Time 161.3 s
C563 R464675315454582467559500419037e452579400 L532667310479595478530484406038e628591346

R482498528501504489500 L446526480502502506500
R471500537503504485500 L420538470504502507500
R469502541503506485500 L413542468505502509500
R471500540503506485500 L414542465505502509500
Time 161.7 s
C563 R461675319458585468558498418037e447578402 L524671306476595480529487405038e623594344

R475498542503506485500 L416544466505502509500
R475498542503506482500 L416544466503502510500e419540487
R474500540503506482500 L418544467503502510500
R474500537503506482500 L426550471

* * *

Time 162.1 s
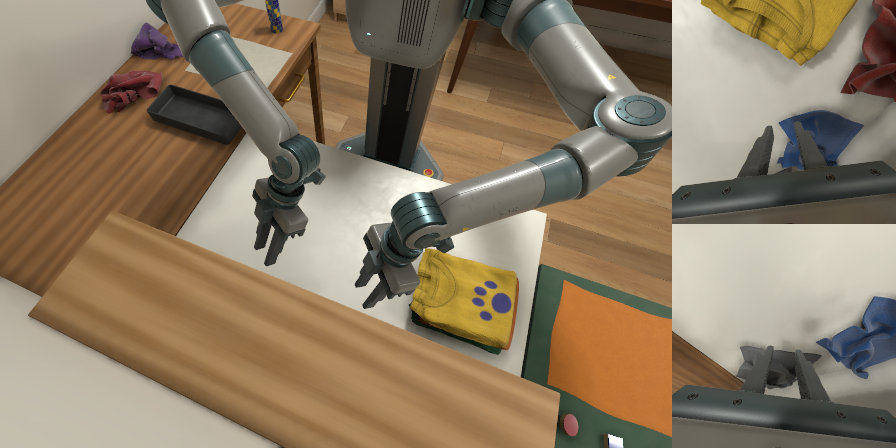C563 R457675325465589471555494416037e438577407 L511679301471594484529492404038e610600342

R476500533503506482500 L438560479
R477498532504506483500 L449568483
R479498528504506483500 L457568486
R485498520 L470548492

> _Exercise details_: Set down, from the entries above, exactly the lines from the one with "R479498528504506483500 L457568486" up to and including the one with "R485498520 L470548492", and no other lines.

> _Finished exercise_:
R479498528504506483500 L457568486
R485498520 L470548492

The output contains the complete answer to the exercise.